Alcohol abstinence may reduce secondary atrial fibrillation, randomized trial finds
An editorial noted the potential difficulty of convincing patients who drink regularly to abstain from alcohol long enough to make a difference.
Abstinence from alcohol reduced secondary atrial fibrillation in regular drinkers, a small Australian study found.
Researchers conducted a multicenter, open-label, randomized controlled trial at six hospitals among adults who consumed 10 or more standard drinks (one standard drink was defined as 12 g of pure alcohol) per week and who had paroxysmal or persistent atrial fibrillation in sinus rhythm at baseline. One hundred forty patients were randomly assigned in a 1:1 ratio to either abstain from alcohol or continue their usual consumption. Patients were asked to report their alcohol consumption during the trial by maintaining a weekly alcohol diary. Those in the abstinence group were encouraged to abstain completely, got monthly oral and written advice on abstaining from study investigators, and could receive random urine testing to confirm abstention if no alcohol use was logged in their diaries. Primary end points were recurrence of atrial fibrillation and proportion of time in atrial fibrillation during six months of follow-up. Results of the study were published Jan. 2 by the New England Journal of Medicine.

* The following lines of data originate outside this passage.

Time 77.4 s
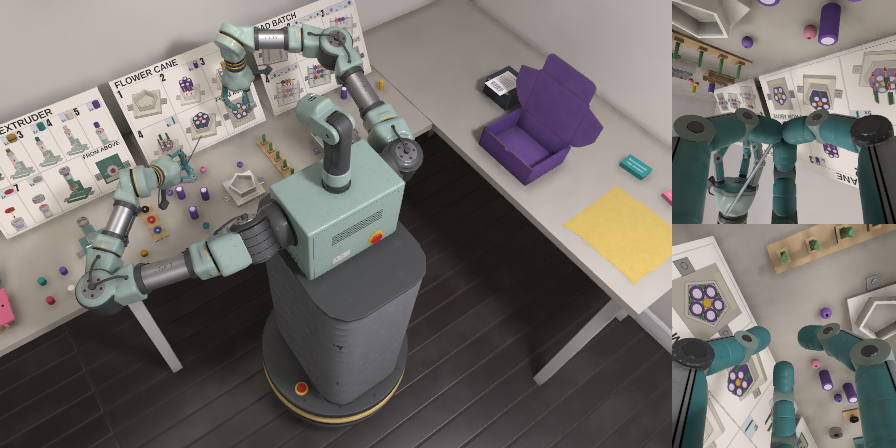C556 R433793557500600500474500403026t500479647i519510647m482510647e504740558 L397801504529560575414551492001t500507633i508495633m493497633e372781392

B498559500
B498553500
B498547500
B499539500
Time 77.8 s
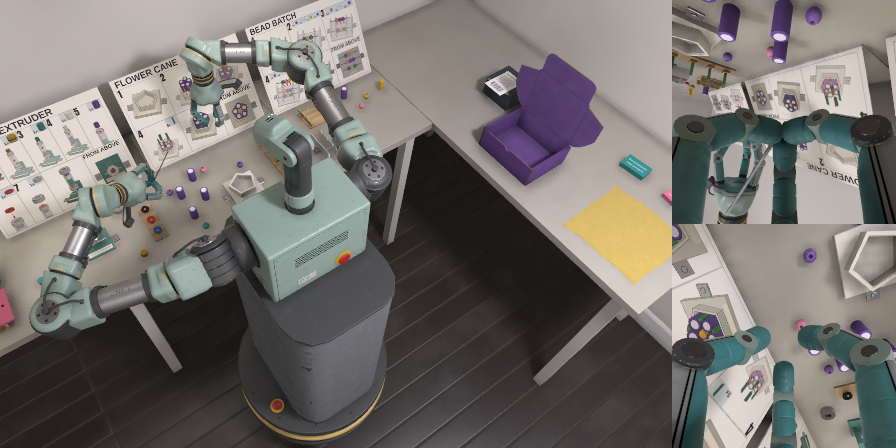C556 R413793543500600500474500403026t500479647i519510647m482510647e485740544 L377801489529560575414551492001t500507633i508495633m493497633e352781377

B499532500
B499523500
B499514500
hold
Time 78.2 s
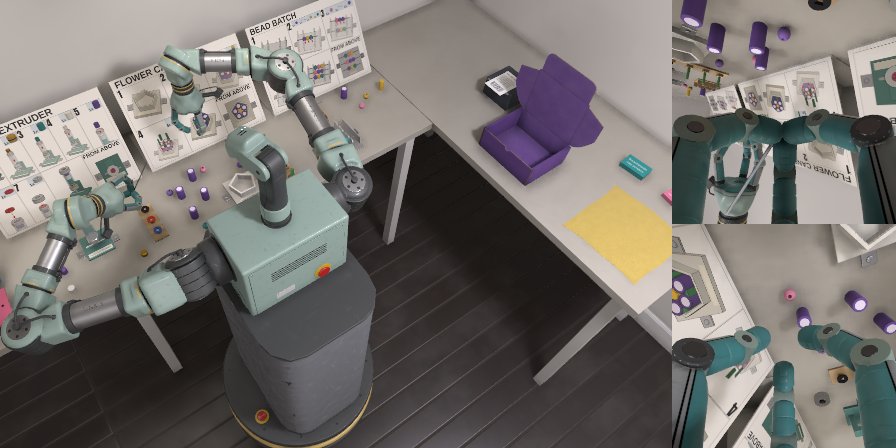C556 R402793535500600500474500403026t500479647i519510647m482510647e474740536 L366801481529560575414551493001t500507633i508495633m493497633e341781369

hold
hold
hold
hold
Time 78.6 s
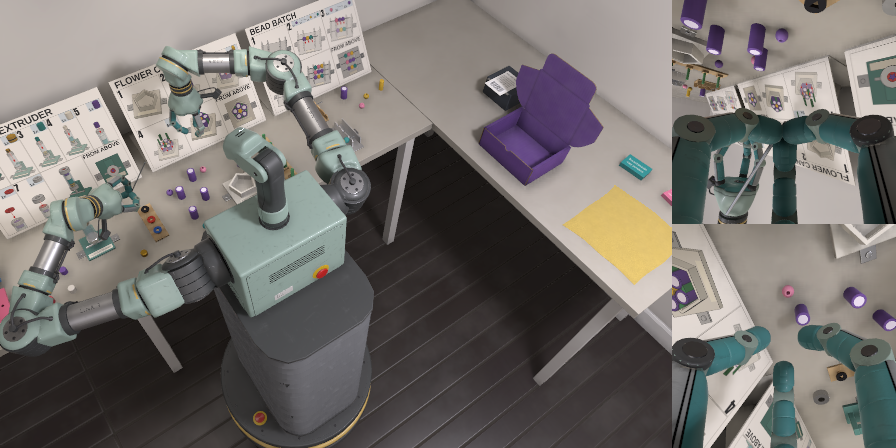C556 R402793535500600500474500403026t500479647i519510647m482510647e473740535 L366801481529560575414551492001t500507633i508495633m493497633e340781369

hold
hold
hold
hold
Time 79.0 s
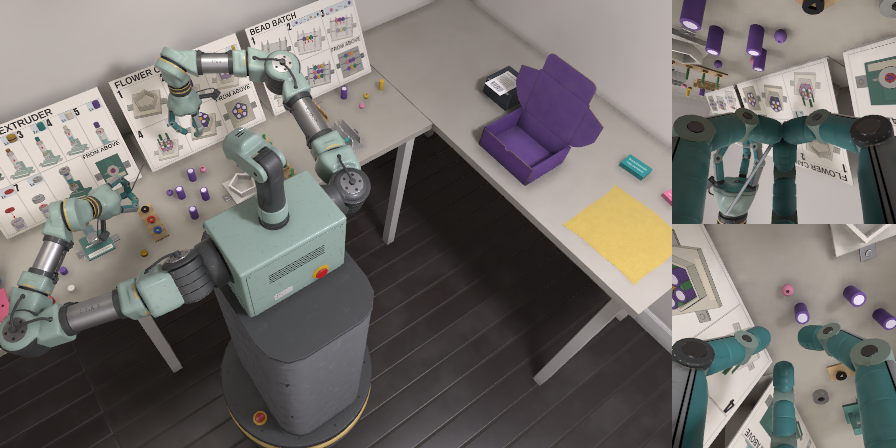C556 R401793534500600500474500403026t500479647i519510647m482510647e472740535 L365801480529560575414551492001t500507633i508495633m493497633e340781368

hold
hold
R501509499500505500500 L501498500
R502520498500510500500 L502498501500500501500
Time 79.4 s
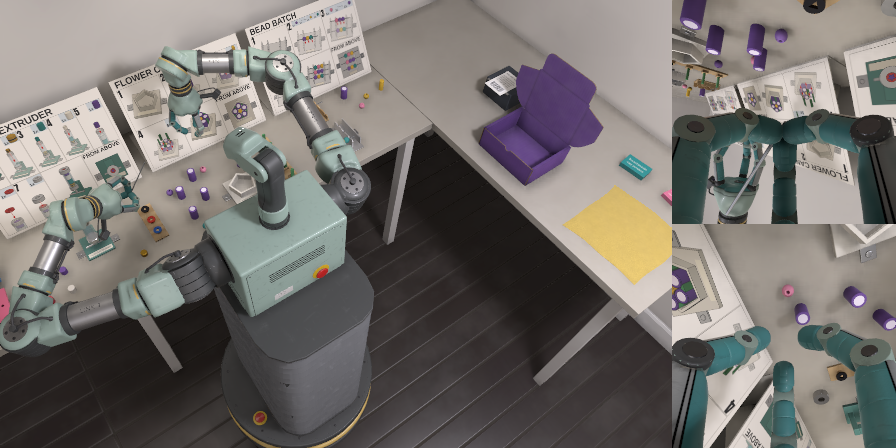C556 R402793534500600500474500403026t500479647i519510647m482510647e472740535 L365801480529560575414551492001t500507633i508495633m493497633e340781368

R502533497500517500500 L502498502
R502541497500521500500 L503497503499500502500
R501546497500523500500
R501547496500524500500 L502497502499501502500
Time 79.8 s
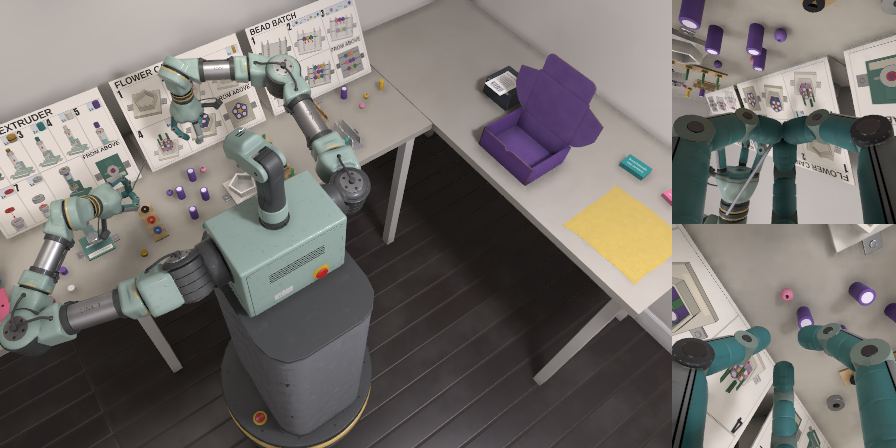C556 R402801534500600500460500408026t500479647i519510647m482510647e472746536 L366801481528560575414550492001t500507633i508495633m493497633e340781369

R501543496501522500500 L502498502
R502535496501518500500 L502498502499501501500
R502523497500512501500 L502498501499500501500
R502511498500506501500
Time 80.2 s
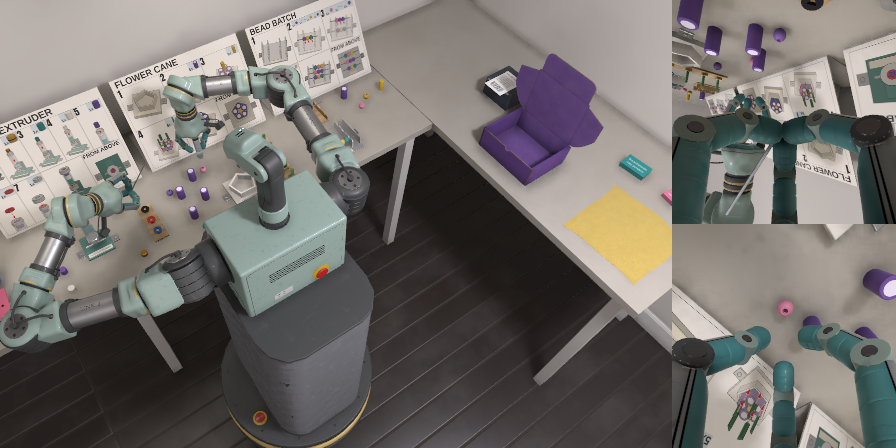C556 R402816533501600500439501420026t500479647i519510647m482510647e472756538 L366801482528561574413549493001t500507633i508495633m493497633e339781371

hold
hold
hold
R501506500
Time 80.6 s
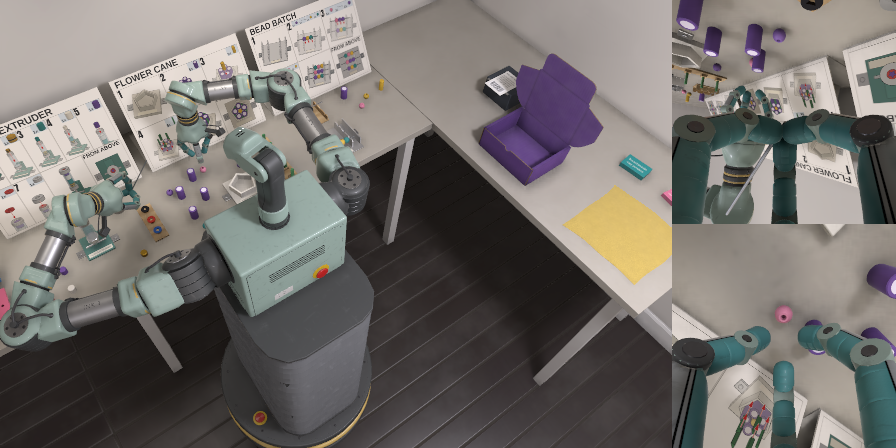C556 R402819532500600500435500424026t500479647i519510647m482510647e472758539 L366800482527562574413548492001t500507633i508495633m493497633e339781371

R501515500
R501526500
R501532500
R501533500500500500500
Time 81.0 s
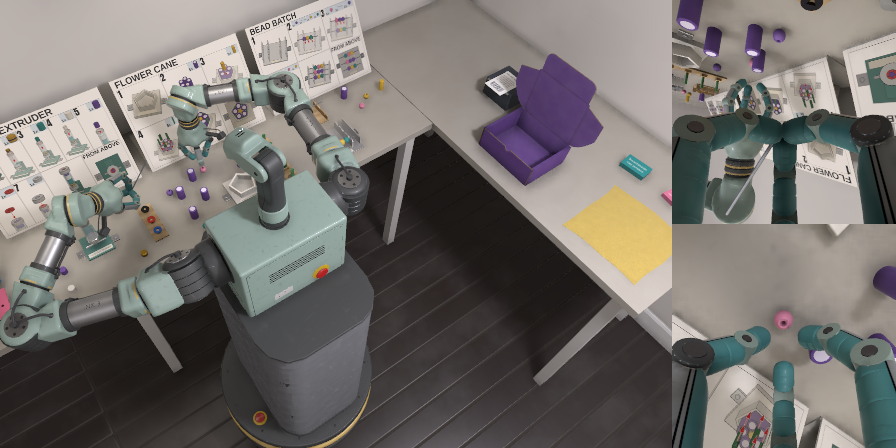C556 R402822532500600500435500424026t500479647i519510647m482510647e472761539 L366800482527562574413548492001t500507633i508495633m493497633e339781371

Eighty-five percent of the study patients were men, and the mean age was 62 years. The 70 patients assigned to the abstinence group reduced their mean alcohol intake from 16.8±7.7 to 2.1±3.7 standard drinks per week (a reduction of 87.5%), while the 70 patients assigned to the control group reduced their mean alcohol intake from 16.4±6.9 to 13.2±6.5 drinks per week (a reduction of 19.5%). After a two-week blanking period, atrial fibrillation recurred in 37 (53%) of 70 patients in the abstinence group and in 51 (73%) of 70 patients in the control group. Time without recurrence of atrial fibrillation was longer in the abstinence group than in the control group (hazard ratio, 0.55; 95% CI, 0.36 to 0.84; P=0.005), and the median percentage of time in atrial fibrillation during six months of follow-up was significantly lower in the abstinence group than in the control group (0.5% vs. 1.2%; P=0.01).
An editorial noted that researchers shortened the abstinence group's follow-up to six months from a planned 12 months because of challenges in recruiting participants willing to abstain from alcohol for a year. It added that alcohol consumption is strongly embedded in the food and societal culture of Westernized countries. The editorial stated, “[T]he current study presents a compelling argument for alcohol abstinence as part of the successful management of atrial fibrillation. Nevertheless, the sobering reality is that for many persons with atrial fibrillation, total abstinence from alcohol may be a difficult goal to achieve.”